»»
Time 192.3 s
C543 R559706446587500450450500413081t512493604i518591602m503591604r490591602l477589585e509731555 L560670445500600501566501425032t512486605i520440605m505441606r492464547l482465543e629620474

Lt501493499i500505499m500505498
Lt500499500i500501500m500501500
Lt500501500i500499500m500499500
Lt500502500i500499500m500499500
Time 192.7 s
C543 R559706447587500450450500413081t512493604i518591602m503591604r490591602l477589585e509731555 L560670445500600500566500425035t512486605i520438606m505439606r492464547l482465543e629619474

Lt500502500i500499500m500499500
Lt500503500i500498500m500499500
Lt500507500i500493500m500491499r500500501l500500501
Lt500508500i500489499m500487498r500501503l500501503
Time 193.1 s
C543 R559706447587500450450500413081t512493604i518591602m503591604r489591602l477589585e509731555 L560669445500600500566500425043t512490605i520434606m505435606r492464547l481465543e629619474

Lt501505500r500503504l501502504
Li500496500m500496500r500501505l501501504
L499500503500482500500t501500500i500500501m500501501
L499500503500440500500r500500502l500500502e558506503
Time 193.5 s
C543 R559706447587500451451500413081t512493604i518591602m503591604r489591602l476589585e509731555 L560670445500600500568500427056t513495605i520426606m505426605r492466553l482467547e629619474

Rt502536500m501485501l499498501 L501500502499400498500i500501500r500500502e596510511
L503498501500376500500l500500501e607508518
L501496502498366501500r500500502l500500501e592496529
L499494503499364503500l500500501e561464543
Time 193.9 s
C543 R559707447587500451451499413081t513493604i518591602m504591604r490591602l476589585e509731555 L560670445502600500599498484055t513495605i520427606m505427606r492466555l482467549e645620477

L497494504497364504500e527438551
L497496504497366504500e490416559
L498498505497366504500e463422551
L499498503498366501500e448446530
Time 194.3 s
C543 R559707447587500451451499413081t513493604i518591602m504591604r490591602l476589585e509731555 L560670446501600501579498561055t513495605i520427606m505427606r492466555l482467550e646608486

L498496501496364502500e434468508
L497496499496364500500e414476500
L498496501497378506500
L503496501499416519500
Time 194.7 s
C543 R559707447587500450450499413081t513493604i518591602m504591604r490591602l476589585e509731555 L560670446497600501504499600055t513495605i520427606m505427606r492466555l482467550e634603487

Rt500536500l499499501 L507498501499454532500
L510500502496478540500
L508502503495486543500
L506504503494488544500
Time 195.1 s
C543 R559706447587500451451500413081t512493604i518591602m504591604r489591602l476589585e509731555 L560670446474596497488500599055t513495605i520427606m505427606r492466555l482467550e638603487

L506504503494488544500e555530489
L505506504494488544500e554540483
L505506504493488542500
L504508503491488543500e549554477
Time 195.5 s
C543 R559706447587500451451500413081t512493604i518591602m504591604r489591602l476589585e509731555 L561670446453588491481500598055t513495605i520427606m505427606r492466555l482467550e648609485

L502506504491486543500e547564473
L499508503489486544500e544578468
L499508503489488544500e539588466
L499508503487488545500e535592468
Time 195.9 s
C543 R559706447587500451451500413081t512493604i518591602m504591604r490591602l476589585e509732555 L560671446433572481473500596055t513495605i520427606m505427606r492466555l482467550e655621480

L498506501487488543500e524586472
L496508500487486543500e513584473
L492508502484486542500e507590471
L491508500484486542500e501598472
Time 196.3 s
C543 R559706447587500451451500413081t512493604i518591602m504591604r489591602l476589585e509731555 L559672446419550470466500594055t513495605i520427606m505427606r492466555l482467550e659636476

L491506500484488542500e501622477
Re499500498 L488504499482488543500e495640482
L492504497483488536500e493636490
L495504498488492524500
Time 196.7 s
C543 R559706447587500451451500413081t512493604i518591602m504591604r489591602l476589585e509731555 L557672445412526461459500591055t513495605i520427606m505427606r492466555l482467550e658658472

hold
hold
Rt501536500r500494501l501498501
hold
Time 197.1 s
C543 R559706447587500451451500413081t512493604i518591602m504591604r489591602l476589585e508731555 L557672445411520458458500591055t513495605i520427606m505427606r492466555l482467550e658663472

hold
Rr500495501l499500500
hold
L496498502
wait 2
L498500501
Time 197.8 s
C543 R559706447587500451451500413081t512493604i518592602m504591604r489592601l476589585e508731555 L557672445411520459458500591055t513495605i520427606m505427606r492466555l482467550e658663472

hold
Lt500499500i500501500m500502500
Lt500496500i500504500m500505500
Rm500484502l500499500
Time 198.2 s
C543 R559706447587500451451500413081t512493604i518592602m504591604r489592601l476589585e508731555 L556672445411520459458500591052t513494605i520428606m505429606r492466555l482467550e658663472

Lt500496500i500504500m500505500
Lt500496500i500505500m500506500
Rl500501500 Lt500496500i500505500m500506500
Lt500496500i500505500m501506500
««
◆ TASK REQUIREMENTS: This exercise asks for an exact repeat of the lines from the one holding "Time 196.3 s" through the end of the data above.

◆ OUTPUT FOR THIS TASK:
Time 196.3 s
C543 R559706447587500451451500413081t512493604i518591602m504591604r489591602l476589585e509731555 L559672446419550470466500594055t513495605i520427606m505427606r492466555l482467550e659636476

L491506500484488542500e501622477
Re499500498 L488504499482488543500e495640482
L492504497483488536500e493636490
L495504498488492524500
Time 196.7 s
C543 R559706447587500451451500413081t512493604i518591602m504591604r489591602l476589585e509731555 L557672445412526461459500591055t513495605i520427606m505427606r492466555l482467550e658658472

hold
hold
Rt501536500r500494501l501498501
hold
Time 197.1 s
C543 R559706447587500451451500413081t512493604i518591602m504591604r489591602l476589585e508731555 L557672445411520458458500591055t513495605i520427606m505427606r492466555l482467550e658663472

hold
Rr500495501l499500500
hold
L496498502
wait 2
L498500501
Time 197.8 s
C543 R559706447587500451451500413081t512493604i518592602m504591604r489592601l476589585e508731555 L557672445411520459458500591055t513495605i520427606m505427606r492466555l482467550e658663472

hold
Lt500499500i500501500m500502500
Lt500496500i500504500m500505500
Rm500484502l500499500
Time 198.2 s
C543 R559706447587500451451500413081t512493604i518592602m504591604r489592601l476589585e508731555 L556672445411520459458500591052t513494605i520428606m505429606r492466555l482467550e658663472

Lt500496500i500504500m500505500
Lt500496500i500505500m500506500
Rl500501500 Lt500496500i500505500m500506500
Lt500496500i500505500m501506500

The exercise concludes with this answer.